‘David and the Philistine Woman’ imagines the man behind the mythical King David


Nothing in the Bible is quite like the life story of King David, as told in the Book of Samuel, for its potent blend of politics and passion. It’s the stuff of both Shakespearean tragedy and tabloid scandal, which is exactly why David has attracted the attention of authors ranging from John Dryden to William Faulkner to Joseph Heller, among many more.

The latest writer to reimagine King David is Paul Boorstin, the Los Angeles-based documentary filmmaker whose debut historical novel, “David and the Philistine Woman” (Top Hat Books), is rooted in the biblical text and yet soars into the realm of imagination. Where the Bible is spare and suggestive, Boorstin is ornate and explicit. Indeed, his real accomplishment is to extract David from pious tradition — the “sweet singer of Israel,” God’s “beloved” and anointed king — and present him to us as a flesh-and-blood human being. 

Young David, for example, has long been depicted in religious art with a lyre in his hand, the instrument with which he soothed the rage and lifted the depression of King Saul. Boorstin, however, allows us to enter David’s mind as he plucks the strings of his famous instrument and, in doing so, deftly reminds us of David’s humble origins as a shepherd.

“The taut strands of sheep sinew allowed David to sense what would take place before his eyes could see it or his ears could hear,” the author writes. “Sometimes there was a sweetness in the notes, like turtle-doves at dawn, which filled him with hope. At other times, the notes stung like thorns, announcing that a dust storm was brewing or that a pack of wolves had cornered a ram in a ravine.”

Thus does Boorstin echo biblical words and phrases while evoking the setting in which a real shepherd would have worked. When David comes upon a ewe about to give birth, he wonders: “Had the Almighty sent him a sign at last?” But he quickly breaks off his reverie and sets about the task of easing the delivery. “In that tense moment, David did not pray to the Almighty. There was no time for prayer. It was his way to act quickly and let the work of his hands serve as prayer enough. He hastily wiped the mucous from the lamb’s nostrils with his tunic, to make it easier for the creature to breathe.”
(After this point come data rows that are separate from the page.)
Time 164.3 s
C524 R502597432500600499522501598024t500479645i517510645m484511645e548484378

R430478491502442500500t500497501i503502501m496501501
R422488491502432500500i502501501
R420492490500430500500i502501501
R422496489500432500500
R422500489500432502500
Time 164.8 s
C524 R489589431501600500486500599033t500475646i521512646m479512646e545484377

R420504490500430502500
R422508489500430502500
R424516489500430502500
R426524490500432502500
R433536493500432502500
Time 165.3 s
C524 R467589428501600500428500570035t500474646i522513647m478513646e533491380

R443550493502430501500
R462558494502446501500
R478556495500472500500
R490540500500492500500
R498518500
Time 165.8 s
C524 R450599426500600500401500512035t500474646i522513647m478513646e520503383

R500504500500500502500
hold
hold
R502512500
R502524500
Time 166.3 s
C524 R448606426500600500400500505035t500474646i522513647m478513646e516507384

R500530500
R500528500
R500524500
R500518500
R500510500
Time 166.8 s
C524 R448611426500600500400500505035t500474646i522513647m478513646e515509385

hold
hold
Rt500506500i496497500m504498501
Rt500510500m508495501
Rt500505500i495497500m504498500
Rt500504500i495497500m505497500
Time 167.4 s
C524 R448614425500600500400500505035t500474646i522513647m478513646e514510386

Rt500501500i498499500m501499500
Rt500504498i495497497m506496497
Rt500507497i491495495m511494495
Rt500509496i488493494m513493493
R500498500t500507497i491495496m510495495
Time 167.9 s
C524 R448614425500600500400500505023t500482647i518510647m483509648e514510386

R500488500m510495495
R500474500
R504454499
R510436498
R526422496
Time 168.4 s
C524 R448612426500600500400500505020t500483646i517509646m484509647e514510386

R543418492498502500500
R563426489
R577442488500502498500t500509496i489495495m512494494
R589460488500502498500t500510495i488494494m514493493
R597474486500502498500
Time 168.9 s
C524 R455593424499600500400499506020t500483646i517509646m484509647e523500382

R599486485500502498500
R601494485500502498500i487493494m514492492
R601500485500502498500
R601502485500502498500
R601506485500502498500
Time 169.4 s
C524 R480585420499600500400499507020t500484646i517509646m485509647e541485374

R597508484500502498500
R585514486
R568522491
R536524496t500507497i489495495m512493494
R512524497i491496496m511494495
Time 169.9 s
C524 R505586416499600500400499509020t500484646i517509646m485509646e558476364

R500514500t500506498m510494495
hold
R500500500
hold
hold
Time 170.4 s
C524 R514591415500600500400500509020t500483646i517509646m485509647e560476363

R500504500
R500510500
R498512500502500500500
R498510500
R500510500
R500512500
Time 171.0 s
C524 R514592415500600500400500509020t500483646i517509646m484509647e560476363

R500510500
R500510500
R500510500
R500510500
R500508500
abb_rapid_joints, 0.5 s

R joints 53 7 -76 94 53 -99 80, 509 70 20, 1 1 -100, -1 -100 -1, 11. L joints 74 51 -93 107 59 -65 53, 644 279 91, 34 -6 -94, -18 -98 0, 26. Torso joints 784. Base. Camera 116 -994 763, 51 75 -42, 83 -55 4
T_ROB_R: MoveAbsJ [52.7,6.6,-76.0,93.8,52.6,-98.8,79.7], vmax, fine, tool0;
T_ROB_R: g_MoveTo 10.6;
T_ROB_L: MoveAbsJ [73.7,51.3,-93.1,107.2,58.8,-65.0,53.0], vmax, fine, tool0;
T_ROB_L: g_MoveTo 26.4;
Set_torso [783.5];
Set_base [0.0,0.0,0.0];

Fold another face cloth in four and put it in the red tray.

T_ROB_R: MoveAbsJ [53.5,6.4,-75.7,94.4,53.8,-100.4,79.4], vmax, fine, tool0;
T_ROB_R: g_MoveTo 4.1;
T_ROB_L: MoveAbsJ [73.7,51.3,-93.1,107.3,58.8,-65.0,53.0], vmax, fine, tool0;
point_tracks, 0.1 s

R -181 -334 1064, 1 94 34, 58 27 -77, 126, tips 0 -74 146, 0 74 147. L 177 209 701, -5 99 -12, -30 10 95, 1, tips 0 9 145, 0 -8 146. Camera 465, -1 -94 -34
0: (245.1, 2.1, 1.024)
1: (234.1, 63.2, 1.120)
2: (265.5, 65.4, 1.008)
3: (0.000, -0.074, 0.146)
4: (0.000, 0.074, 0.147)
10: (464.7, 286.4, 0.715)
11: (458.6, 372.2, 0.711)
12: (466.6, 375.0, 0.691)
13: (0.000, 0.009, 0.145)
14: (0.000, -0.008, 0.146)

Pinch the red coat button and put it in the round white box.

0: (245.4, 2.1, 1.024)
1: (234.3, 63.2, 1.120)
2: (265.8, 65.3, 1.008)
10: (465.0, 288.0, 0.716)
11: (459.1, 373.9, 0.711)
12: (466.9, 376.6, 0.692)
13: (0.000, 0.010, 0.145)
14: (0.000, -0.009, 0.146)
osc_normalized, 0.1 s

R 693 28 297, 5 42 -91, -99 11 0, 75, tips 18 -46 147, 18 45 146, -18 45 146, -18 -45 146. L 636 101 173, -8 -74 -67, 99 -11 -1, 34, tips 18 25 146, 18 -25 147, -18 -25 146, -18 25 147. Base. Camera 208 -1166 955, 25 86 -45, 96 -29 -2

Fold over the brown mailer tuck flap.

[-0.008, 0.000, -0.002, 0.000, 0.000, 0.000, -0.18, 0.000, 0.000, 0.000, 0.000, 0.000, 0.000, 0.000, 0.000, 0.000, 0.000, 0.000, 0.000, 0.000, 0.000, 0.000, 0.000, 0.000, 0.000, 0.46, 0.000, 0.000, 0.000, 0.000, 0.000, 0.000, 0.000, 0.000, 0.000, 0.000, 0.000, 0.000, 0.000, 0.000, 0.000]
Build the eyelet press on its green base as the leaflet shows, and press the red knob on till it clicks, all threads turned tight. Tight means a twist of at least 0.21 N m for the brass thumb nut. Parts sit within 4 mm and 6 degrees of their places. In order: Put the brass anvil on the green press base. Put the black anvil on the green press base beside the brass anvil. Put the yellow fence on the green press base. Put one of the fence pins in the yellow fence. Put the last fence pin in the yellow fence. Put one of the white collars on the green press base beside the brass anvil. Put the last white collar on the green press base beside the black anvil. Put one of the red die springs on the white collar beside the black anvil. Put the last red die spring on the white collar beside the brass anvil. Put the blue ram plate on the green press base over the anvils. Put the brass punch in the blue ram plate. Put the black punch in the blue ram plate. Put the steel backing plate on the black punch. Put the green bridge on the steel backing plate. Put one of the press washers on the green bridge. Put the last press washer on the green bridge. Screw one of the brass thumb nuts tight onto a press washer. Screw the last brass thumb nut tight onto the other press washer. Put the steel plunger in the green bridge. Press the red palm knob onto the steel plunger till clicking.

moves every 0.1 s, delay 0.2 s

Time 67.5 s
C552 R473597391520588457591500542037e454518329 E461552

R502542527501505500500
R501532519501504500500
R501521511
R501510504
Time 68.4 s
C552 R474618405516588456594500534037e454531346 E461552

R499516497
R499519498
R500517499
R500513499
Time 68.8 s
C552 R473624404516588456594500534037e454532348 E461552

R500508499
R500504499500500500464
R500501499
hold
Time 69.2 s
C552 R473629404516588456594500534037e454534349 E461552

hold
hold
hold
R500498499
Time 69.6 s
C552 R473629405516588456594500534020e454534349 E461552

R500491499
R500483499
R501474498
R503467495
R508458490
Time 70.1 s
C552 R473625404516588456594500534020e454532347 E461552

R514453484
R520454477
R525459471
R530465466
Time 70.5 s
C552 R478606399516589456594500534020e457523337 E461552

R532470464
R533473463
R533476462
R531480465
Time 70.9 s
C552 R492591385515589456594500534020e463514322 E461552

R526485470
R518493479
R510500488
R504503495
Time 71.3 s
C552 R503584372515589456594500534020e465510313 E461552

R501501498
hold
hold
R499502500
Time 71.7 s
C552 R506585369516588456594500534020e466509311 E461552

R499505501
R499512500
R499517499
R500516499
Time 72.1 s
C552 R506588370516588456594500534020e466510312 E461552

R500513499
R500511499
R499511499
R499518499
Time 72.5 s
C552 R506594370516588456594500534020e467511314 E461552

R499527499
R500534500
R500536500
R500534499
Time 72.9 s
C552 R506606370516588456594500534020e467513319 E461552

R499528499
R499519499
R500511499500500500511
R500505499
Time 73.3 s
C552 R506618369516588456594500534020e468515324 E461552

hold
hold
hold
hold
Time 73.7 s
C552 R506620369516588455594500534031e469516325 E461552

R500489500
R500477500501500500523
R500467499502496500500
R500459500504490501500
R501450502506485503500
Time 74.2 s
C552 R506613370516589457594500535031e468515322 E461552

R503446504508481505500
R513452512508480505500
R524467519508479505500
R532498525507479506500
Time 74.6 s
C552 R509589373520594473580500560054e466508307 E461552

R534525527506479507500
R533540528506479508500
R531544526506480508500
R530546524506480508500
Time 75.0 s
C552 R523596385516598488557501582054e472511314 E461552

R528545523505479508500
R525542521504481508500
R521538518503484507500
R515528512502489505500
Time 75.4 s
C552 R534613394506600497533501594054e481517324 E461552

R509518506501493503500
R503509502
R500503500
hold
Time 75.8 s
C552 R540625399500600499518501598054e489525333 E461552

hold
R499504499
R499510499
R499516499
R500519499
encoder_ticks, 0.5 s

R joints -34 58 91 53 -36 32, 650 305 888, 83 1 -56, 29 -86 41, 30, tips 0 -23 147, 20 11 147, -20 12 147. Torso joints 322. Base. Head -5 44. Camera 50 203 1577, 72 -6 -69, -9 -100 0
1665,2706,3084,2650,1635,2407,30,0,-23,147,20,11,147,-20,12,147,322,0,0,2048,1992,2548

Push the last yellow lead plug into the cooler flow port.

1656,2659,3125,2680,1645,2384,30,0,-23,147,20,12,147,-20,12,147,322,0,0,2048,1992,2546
Still, Boorstin recognizes and honors the charisma that the biblical David possesses. He adopts the name given to David’s mother in the Talmud, Nitzevet — she is unnamed in the Bible — and depicts her as a doting Jewish mother who sees greatness in her son: “Moses they respected,” David’s mother is made to say by the author to her son, “but you the people will love.”

Among the wealth of stories that are told about David in the Bible, Boorstin singles out the mythic battle between David and Goliath. As it appears in the Book of Samuel, the incident seems like a fairy tale, but Boorstin boldly introduces new and wholly imaginary characters and exploits to the old Sunday school favorite. For example, he credits Nitzevet for giving young David his first slingshot and teaching him how to use it. “The lyre allows you to feel,” she tells him, “but the sling allows you to act.”

Much of the narrative, in fact, is pure invention. Boorstin imagines a woman named Nara, the daughter of a Philistine ironsmith who secretly initiates her into the skills and rituals of making weapons, a craft that is reserved for men alone. Nara, who is unusually tall, is singled out to marry Goliath, “a fitting match for him in her strength and stature” precisely because she possesses “a body created by the god Dagon to bring forth Goliath’s heirs.” And the author contrives an elaborate conspiracy between David and Nara, each of whom is assigned a crucial role in the life and death of Goliath that appears nowhere in the Bible.

Pious readers of the Bible may object to the liberties Boorstin has taken with the ancient text. But “David and the Philistine Woman,” like other post-biblical works of art and authorship, also can be approached as a kind of midrash, if only because it may send the attentive reader back to the family Bible to find out what actually is written there and what originates only in the author’s imagination. Entirely aside from such hermeneutics, Boorstin deserves praise for writing a novel so full of adventure, intrigue and passion that it stands entirely on its own as a great yarn.


JONATHAN KIRSCH, book editor of the Jewish Journal, is the author of “King David: The Real Life of the Man Who Ruled Israel.”